Mistake: Assuming all Top Level Domains (TLDs) are secure. Fix: Verify your specific TLD's protection. [As of 2020, all original TLDs and most large countries' ccTLDs support DNSSEC] (Wikipedia), but many second-level domains still do not.
DNS Cache Poisoning vs. DNS Spoofing
| Feature | DNS Cache Poisoning | DNS Spoofing |
|---|---|---|
| Definition | The actual method of entering corrupt data into a resolver's memory. | The broad category of attacks or the end result where a user sees a fake site. |
| Relationship | The attack mechanism. | The outcome of the attack. |
| Goal | Storing false records. | Diverting traffic to a malicious server. |
In common usage, the terms are interchangeable, though poisoning is technically the process and spoofing is the achieved status.
FAQ
How can I detect if my DNS cache has been poisoned? Manual detection is difficult. The most common indicators are unexpected drops in traffic or significant spikes in unusual DNS activity.

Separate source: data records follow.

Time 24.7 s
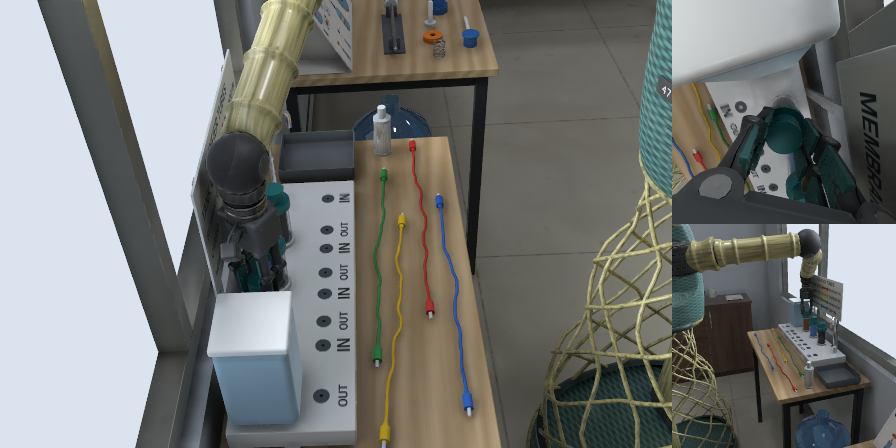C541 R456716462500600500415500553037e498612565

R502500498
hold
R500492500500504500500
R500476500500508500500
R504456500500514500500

Automated DNS security tools are the most effective way to identify inconsistencies between cached data and the data held by authoritative nameservers.

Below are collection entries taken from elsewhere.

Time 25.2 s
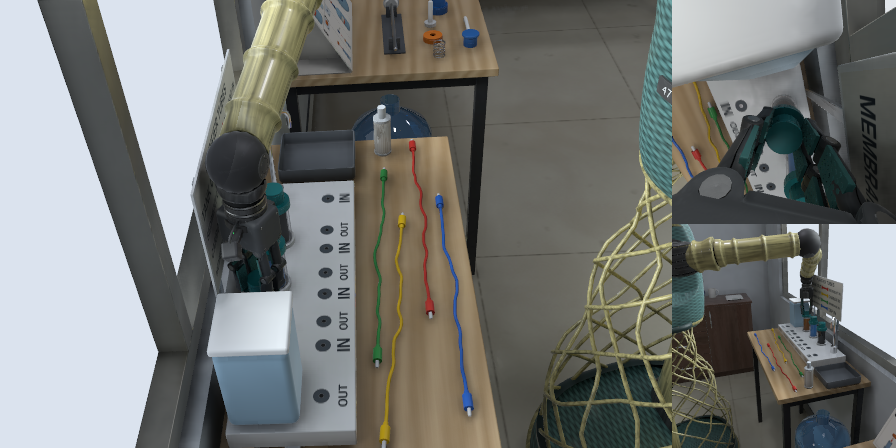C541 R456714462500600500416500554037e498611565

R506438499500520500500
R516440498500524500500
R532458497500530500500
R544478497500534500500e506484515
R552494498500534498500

What happens if a government poisons a DNS cache? This is typically done for censorship. By intentionally entering false information into the country's DNS infrastructure, a government can deny access to specific web resources or redirect citizens to government-controlled landing pages instead of the intended websites.
Does clearing my browser cache fix DNS poisoning? Not necessarily. Browsers have their own caches, but the operating system and the ISP's recursive resolvers also maintain caches. To resolve the issue on your device, you should flush the DNS cache at the operating system level. If the poisoning occurred at the ISP level, you must wait for the TTL to expire or use a different, unpoisoned DNS resolver.
How does DNSSEC stop these attacks? [DNSSEC was implemented in Internet root zone servers in 2010] (Wikipedia) to add a layer of authentication. It uses public key cryptography to digitally sign DNS records. When a resolver receives a response, it checks the digital signature to ensure the data has not been tampered with and originated from the legitimate authoritative server.
Why is UDP more vulnerable than TCP for DNS? TCP requires a "handshake" to initiate communication, which creates a verified connection between two parties. DNS uses UDP, which has no handshake. An attacker can send a message via UDP with a forged header and the recipient has no built-in way to verify that the sender is who they claim to be.